Chas Newkey-Burden

Even vegans can’t stomach vegan cheese

Admit it, this rubbery mess is repulsive

  • From Spectator Life
(Picture: iStock)

I’m one of those gobby vegans who will happily tell anyone why they should stop consuming animal products. But I can still admit what’s obviously true: most vegan cheese isn’t particularly good.

I was once ardently devoted to cheese. In my vegetarian years, paneer, mozzarella and halloumi were less foods than companions. I loved how paneer would soak up the spice of a curry like a sponge. Mozzarella was like a spectacle of tensile, elastic theatre and halloumi provided evocative, salty squeaks. I also took delight in the standard toasted cheddar sandwich. Yes, I did get quite fat.

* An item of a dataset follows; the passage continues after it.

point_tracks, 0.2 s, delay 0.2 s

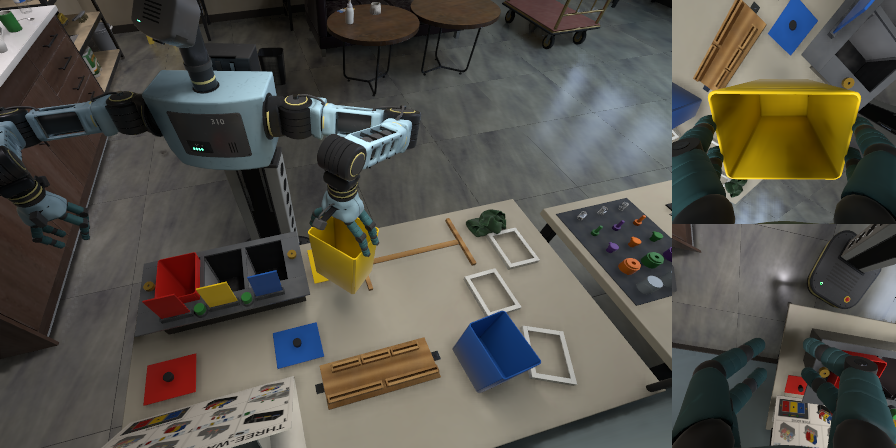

But when I learned about what goes on at dairy farms, everything changed. Brutal artificial inseminations, heartless separations of mothers and babies, male calves shot or tossed into bins, exhausted mother cows dragged to the abattoir the moment they’re considered unprofitable – no wonder people say dairy is scary.

Cows are my favourite animals, so learning the truth about dairy farms was game over for me. I tried some vegan cheeses but quickly concluded that most of them weren’t that good: too stringy, too rubbery, too… well… uncheesy. I actually found that a good creamy, salty hummus could stave off any cheese cravings and, before long, I’d stopped thinking much about cheese, vegan or otherwise.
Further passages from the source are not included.